The present study had six main limitations. First, the study cohort was relatively small because of the short study period and strict exclusion criteria, but we will enroll more patients to increase the statistical power in future studies. Second, patients diagnosed with iron deficiency anemia in the outpatient setting were not enrolled as a control population. Third, we did not assess differences in subgroups on the basis of sex, but the sex distribution in the two groups was even. Fourth, hypoxemia with a partial pressure of oxygen < 75 mmHg is a potent stimulus for EPO production [21], but we failed to undertake subgroup analyses of a hypoxemia group. Fifth, we failed to measure zinc protoporphyrin in addition to RDW as markers of iron-deficient erythropoiesis during the study.
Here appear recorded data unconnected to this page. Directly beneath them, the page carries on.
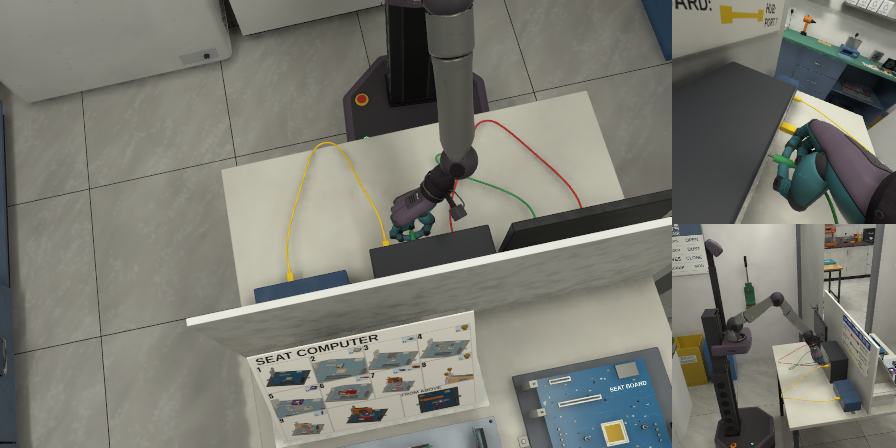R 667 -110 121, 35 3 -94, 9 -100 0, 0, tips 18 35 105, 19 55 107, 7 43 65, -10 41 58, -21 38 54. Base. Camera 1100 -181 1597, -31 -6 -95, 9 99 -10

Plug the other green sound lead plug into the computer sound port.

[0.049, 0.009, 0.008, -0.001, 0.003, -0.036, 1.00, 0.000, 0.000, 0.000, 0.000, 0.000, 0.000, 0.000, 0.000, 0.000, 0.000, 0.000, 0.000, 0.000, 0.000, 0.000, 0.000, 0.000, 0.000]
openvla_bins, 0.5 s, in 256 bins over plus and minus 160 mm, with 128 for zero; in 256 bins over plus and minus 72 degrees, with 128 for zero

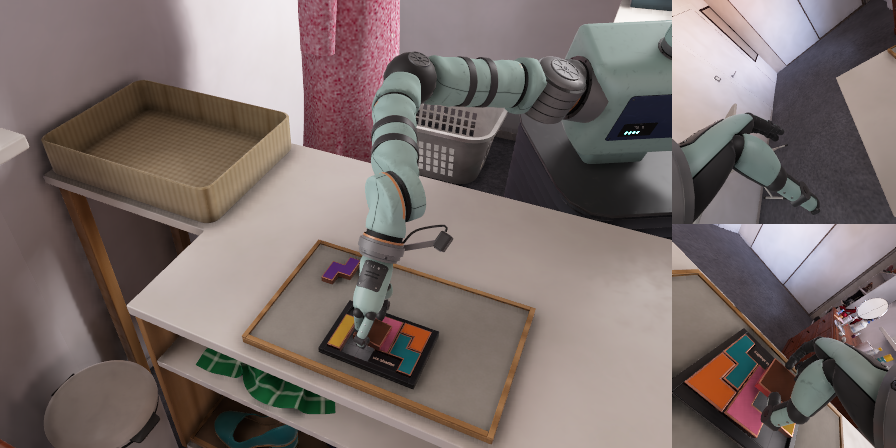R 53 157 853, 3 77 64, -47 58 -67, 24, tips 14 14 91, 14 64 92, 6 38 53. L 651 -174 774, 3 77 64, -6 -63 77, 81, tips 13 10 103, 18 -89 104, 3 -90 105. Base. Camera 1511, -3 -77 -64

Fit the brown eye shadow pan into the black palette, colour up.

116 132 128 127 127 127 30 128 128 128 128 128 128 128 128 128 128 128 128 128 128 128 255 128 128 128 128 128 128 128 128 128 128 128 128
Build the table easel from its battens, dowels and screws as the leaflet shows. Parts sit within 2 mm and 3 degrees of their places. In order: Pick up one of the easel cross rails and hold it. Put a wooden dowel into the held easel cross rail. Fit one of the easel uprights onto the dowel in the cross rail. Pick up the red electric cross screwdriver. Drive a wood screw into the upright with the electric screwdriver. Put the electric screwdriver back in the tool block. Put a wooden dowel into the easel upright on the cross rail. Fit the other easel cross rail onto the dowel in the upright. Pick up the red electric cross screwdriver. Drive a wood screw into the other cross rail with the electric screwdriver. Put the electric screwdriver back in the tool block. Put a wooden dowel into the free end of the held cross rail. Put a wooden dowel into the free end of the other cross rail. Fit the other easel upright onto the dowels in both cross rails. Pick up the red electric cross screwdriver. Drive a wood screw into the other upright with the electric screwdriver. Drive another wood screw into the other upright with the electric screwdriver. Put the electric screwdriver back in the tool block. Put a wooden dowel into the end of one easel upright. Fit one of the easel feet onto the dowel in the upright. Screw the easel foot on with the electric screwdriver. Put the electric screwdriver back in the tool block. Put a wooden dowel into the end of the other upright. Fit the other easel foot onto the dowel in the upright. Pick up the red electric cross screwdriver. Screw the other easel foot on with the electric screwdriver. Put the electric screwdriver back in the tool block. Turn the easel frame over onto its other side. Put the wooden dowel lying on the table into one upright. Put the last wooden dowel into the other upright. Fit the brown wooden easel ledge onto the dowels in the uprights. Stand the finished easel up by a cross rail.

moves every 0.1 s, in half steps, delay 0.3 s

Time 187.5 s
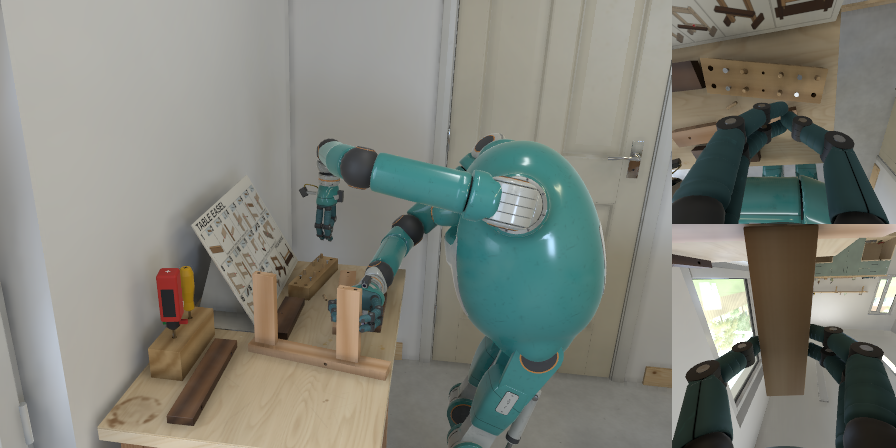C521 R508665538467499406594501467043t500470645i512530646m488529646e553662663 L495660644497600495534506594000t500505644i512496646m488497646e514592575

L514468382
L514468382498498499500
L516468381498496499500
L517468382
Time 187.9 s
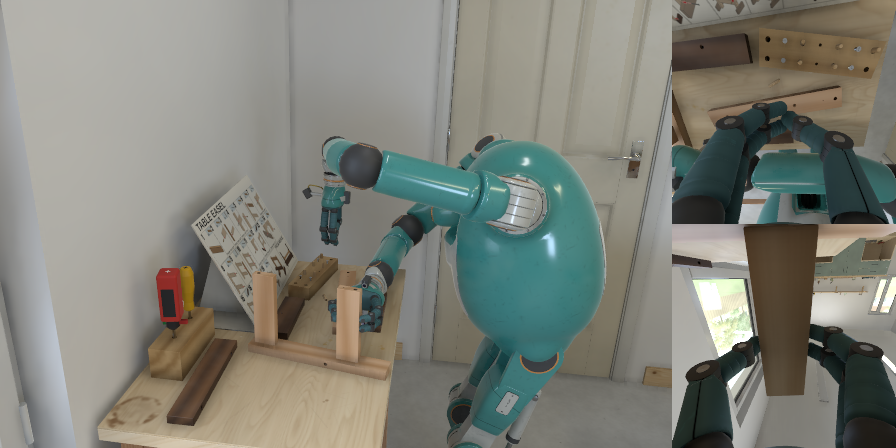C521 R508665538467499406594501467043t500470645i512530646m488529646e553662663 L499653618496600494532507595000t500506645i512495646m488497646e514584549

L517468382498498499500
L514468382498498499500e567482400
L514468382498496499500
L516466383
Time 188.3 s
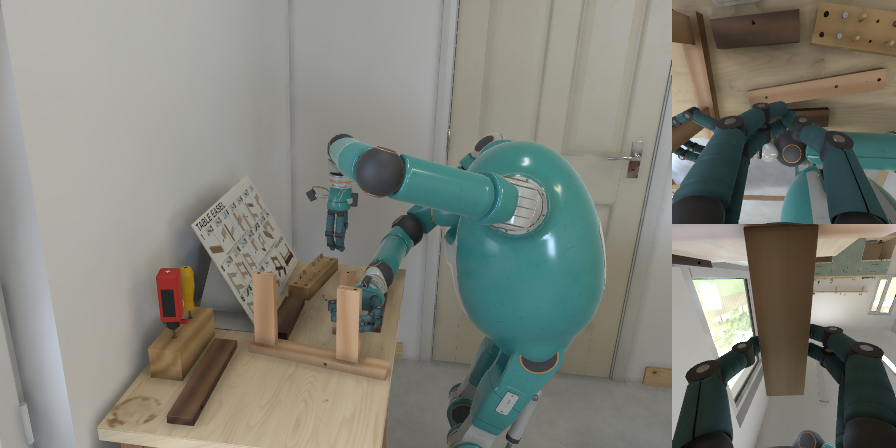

Finally, we excluded patients who received infusions of blood products during hospitalization, so our findings may not be generalizable to patients who receive a blood transfusion (which represents substantial proportion of ICU patients).

Conclusions

Inflammatory anemia-associated parameters changed significantly in patients with sepsis in the first week of ICU admission. Plasma EPO, hepcidin, ferritin, IL-6, sTfR/log ferritin, the RDW and SOFA score were associated significantly with 28-day mortality. In particular, plasma hepcidin might have a superior predictive value, with high specificity, compared with other inflammatory anemia-associated parameters for 28-day mortality of sepsis patients in the ICU.